We're introducing the concept of the Cognitive Map to address current limitations of AI's spatial intelligence.
Humans understand space through the construction of "cognitive maps" - internal mental representations of the spaces we inhabit. These maps are semantic in nature, providing a rich and meaningful understanding of the space.
In this work, we propose a new foundation for spatial intelligence: the Artificial Cognitive Map - a structured, symbolic, and contextual representation of a spatial environment, designed to achieve human-like functionality. The Artificial Cognitive Map has two categories: the Collective Cognitive Map (CCM, understanding of crowds) and Specific Cognitive Maps (understanding of individuals).
The Collective Cognitive Map (CCM) represent a common spatial understanding of a group of people, or all human beings. We envision this is a critical area for advancing AI's ability.
Why do we need them?
- Shallow spatial reasoning in observable space
- Inconsistent & implausible space generation
Current research in spatial intelligence and VLAs often falls into a trap: while it continuously improves the ability to identify objects and locations in visual and linguistic information, these efforts rely heavily on the visibility of objects and the completeness of language instructions.

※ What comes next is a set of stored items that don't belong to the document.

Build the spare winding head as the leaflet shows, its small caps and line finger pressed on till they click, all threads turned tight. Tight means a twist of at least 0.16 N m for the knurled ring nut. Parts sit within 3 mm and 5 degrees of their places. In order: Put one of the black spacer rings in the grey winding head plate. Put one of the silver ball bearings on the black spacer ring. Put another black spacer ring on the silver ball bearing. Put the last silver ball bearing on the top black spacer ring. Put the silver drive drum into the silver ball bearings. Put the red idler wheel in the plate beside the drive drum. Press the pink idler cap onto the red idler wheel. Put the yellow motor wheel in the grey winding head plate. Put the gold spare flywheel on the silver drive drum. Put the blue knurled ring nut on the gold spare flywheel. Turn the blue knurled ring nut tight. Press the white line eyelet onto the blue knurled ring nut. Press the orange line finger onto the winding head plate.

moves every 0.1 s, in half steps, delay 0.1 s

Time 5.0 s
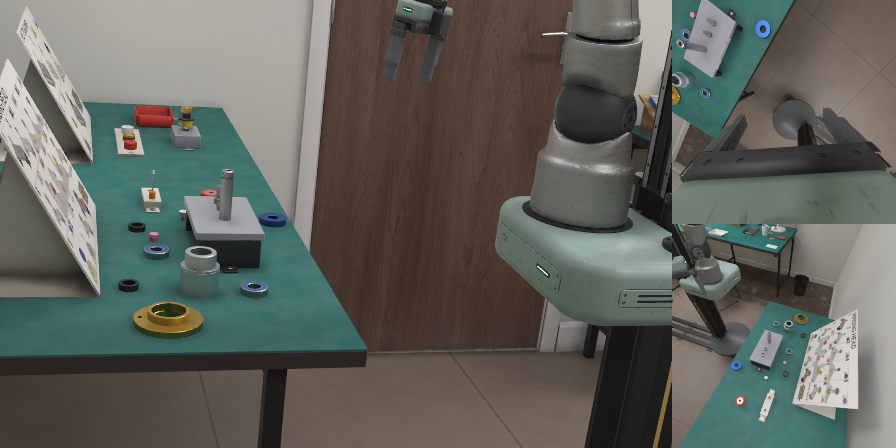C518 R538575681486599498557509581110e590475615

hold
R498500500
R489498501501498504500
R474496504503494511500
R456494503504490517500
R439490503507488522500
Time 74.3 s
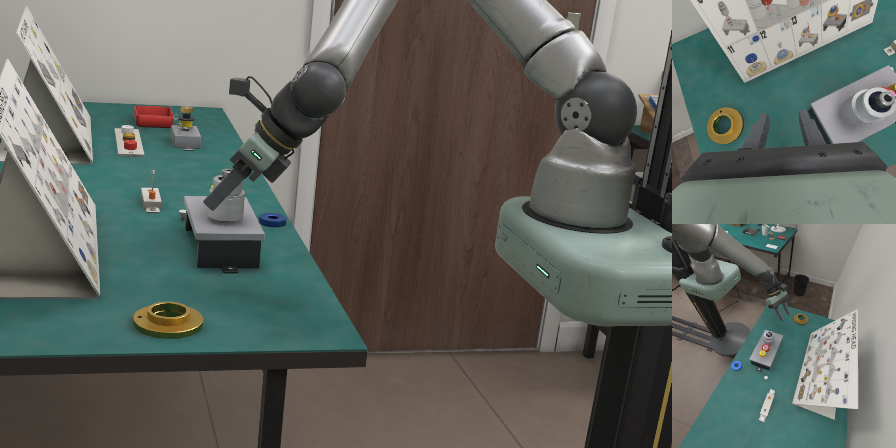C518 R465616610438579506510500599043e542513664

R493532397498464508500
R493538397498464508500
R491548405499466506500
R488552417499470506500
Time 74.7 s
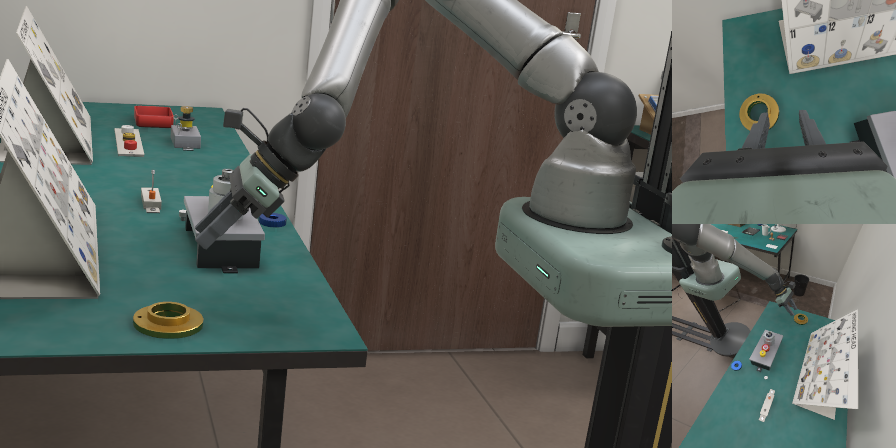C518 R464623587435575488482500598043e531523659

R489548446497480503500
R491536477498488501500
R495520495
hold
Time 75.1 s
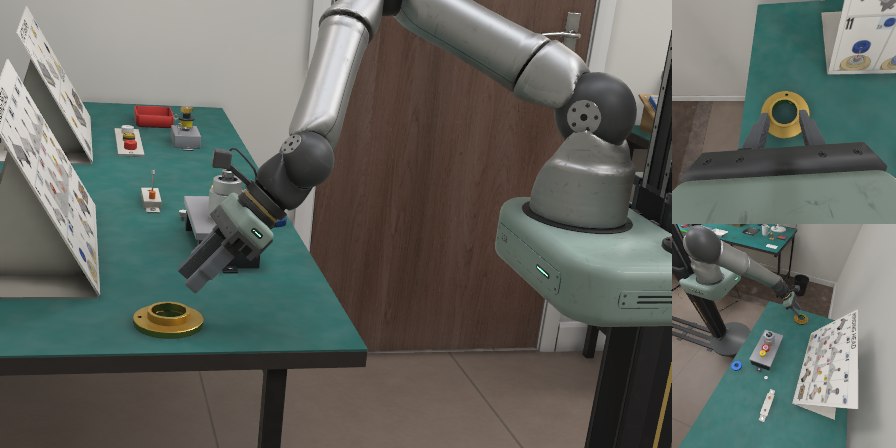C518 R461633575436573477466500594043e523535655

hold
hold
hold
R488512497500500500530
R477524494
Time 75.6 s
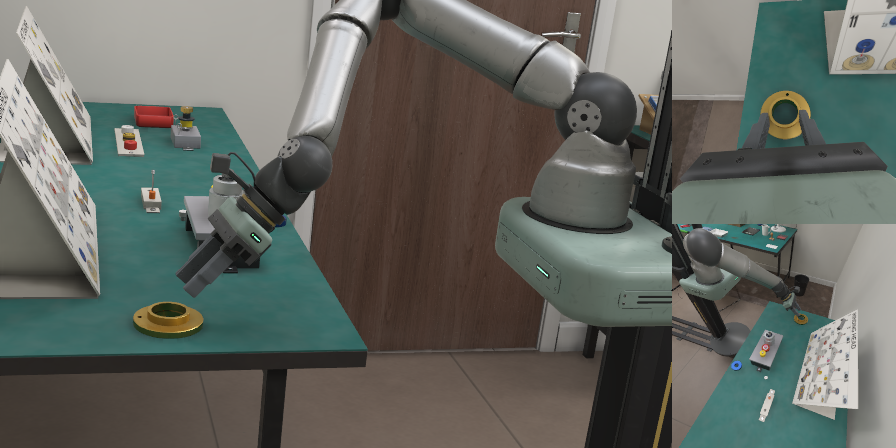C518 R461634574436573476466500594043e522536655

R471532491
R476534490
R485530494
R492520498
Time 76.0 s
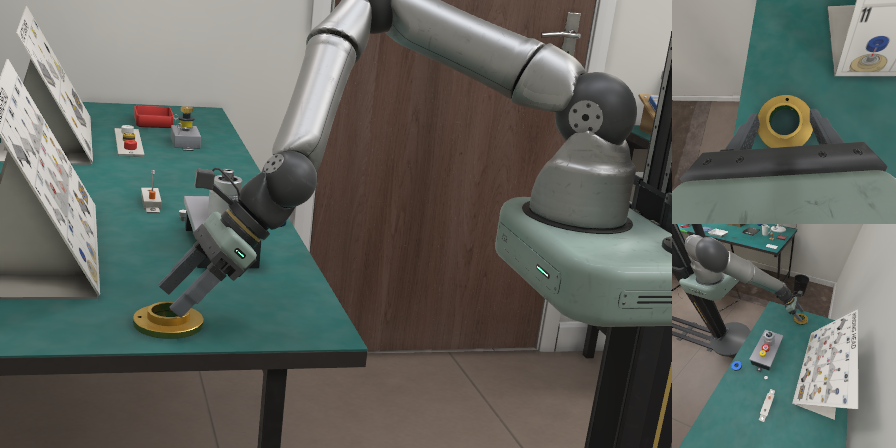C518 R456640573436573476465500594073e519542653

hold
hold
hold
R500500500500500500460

Such an ideal scenario rarely occurs in the real world.
Two coffee shop images generated by Gemini 2.5 Flash Image. They all look like coffee shops. Under current evaluation metrics, both are counted as True Positives. AI will keep making mistakes.
What is our solution?
- Design Cognitive Map Language: Define cognitive maps for AI. Let it read, understand, and apply them, just like we do.

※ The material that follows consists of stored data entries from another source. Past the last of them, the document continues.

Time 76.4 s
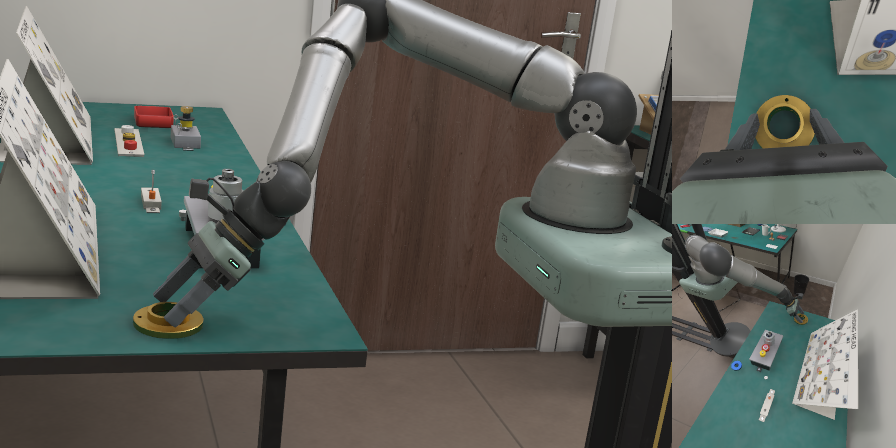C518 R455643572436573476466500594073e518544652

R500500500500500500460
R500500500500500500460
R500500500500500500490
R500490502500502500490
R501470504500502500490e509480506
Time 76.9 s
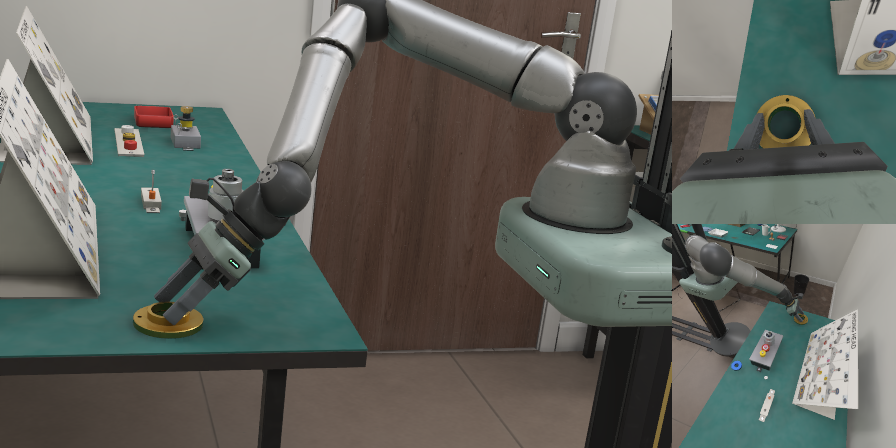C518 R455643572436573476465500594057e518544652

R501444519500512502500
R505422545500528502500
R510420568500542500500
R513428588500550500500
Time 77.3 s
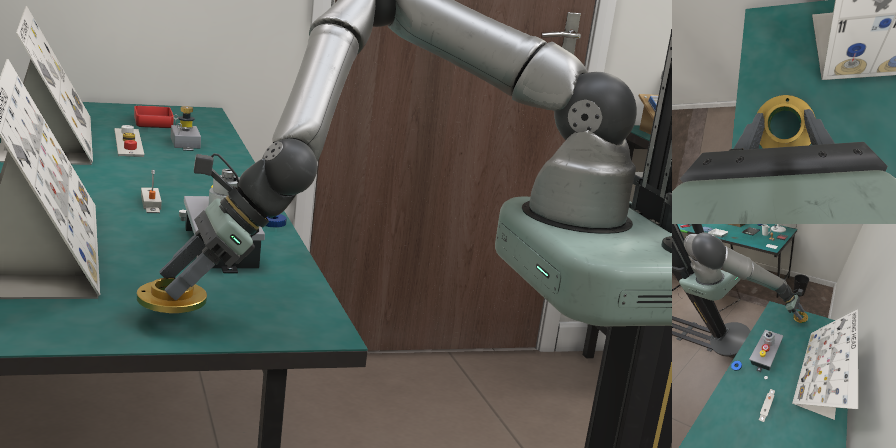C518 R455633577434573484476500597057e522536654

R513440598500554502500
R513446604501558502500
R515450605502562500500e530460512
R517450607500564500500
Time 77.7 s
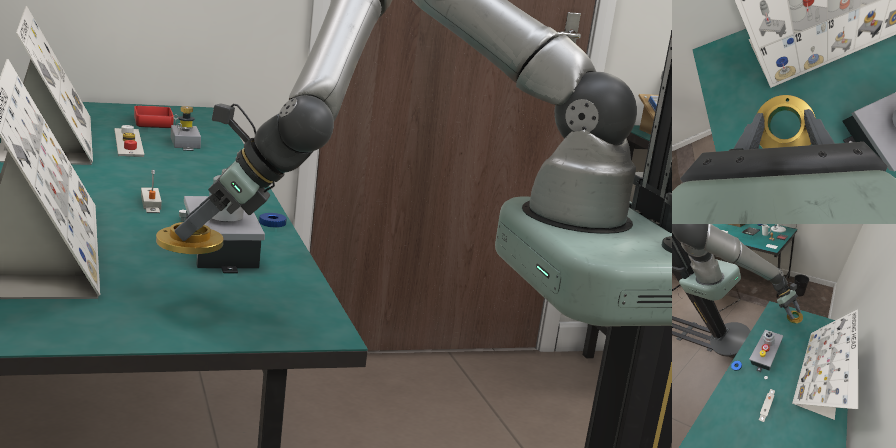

- Crowdsource Cognitive Maps: Build these maps with human insight. They will help AI based on our own knowledge of a space.
- Improve AI using Cognitive Maps: Put the maps to work. The AI will use this knowledge to think and create within spaces just like us.
We illustrate the current limitations of the AI's spatial intelligence, explain key problems causing these limitations, propose potential solutions for addressing the problems, and highlight the foundational role that cognitive maps could play in providing promising solutions together with generative AI.
What do cognitive maps deliver?
- A contextual spatial knowledge base.
- A tool for modeling human spatial understanding.
- A validator for measuring AI performance.